My question is as stated in the title; Let $f$ be a function from a metric space to a [second] metric space. Prove that $f$ is continuous if and only if it sends convergent sequences into convergent sequences.
To be honest, I am a bit stuck on this one and would appreciate any input how to get started. What is the intuition?
Hint:
Let $\{a_n\}$ be any convergent sequence in $X$ and suppose that $\lim_{n\to\infty}a_n=a$, i.e. $\forall \delta>0$, $\exists M > 0$ such that
$$n\geq M \implies |a_n-a| < \delta$$
Now because $f: X \to Y$ is continuous at $x=a$, for any $\epsilon>0$ you will find a positive $\delta>0$ such that $|x-a|<\delta \implies |f(x)-f(a)| < \epsilon$. How can you combine these two facts?

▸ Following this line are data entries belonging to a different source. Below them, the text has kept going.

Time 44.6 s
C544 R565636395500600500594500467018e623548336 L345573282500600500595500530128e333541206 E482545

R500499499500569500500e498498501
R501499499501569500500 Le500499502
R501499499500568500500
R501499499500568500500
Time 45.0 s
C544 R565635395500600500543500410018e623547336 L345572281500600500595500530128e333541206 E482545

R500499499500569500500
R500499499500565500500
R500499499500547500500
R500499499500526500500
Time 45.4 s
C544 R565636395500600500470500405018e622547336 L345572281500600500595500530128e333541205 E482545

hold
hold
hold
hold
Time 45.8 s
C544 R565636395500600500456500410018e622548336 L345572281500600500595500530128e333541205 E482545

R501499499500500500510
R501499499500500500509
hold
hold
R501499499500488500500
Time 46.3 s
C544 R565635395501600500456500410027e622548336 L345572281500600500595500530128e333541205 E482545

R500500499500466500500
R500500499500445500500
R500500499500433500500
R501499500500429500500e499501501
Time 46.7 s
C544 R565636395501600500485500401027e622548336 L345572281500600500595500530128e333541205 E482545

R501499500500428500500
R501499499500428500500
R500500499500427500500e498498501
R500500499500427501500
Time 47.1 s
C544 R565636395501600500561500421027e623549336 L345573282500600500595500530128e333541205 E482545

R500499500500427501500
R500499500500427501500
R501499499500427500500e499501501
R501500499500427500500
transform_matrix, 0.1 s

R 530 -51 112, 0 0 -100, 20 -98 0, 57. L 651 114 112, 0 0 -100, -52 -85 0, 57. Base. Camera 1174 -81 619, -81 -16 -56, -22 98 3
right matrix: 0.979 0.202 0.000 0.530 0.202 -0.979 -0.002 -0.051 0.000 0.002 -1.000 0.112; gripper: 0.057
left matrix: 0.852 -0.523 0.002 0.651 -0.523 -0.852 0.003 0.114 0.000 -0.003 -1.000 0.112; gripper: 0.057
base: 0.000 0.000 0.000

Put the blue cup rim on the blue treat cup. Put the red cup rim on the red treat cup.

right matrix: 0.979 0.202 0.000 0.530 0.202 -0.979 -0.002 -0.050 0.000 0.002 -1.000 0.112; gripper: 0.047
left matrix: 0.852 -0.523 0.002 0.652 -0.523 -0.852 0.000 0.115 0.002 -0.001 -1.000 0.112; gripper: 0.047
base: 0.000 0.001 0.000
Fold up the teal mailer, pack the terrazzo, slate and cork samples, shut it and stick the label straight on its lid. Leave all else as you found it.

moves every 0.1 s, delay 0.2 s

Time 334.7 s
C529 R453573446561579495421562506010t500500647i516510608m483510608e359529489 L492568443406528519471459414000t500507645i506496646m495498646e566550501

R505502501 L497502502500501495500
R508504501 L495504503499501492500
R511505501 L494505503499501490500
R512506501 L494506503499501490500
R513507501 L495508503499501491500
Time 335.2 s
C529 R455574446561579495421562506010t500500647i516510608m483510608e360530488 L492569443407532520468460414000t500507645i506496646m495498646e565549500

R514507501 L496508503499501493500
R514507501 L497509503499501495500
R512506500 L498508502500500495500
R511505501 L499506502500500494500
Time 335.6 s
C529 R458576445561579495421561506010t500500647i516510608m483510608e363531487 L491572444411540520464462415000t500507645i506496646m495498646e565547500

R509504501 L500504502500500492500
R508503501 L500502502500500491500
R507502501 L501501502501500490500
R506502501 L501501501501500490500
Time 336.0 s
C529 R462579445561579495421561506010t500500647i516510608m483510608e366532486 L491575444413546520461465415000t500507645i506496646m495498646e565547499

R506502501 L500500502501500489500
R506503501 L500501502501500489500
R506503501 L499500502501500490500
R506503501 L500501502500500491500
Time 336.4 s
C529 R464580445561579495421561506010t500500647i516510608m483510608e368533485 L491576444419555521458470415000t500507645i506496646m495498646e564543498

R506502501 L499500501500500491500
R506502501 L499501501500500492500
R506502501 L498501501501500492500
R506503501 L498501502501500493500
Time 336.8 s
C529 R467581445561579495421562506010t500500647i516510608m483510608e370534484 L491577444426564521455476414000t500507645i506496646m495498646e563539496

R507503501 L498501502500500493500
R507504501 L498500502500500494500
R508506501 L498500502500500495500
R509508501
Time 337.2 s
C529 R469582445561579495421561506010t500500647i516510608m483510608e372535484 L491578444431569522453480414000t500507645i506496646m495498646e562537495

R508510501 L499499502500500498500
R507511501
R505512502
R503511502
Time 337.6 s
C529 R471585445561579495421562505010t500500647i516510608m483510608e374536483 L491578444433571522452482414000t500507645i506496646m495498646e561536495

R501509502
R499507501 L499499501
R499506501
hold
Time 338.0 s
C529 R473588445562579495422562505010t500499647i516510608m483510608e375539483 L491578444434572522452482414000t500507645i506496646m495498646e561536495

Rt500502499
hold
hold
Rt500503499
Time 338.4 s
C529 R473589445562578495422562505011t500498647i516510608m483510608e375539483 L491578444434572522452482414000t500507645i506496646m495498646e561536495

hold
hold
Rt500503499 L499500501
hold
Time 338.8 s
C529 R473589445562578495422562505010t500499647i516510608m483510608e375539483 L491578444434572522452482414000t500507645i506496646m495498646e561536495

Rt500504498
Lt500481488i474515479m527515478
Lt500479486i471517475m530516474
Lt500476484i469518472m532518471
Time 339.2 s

To prove the other direction, suppose that $f$ is not continuous at some point $x=a$, then $\exists\epsilon_{\star}>0$ such that for all $\delta>0$, we have $|x-a|<\delta$ but $|f(x)-f(a)| \geq \epsilon_{\star}$. Take $\delta = \frac{1}{n}$ to construct a sequence $\{a_n\}$ such that $a_n\to a$. Now define a new sequence $\{b_n\}$ such that
$$b_n=\begin{cases} a_n & \text{if $n$ is odd} \\ a & \text{if $n$ is even} \end{cases}$$
Then $\lim_{n\to\infty}b_n=a$ still remains true but $f(b_n)$ is NOT a Cauchy sequence because $|f(b_{2n+1})-f(b_{2n})|=|f(a_{2n+1})-f(a)| \geq \epsilon_{\star}$. Because any convergent sequence is a Cauchy sequence, the sequence $\{f(b_n)\}_{n=1}^{\infty}$ does not converge. Contradiction.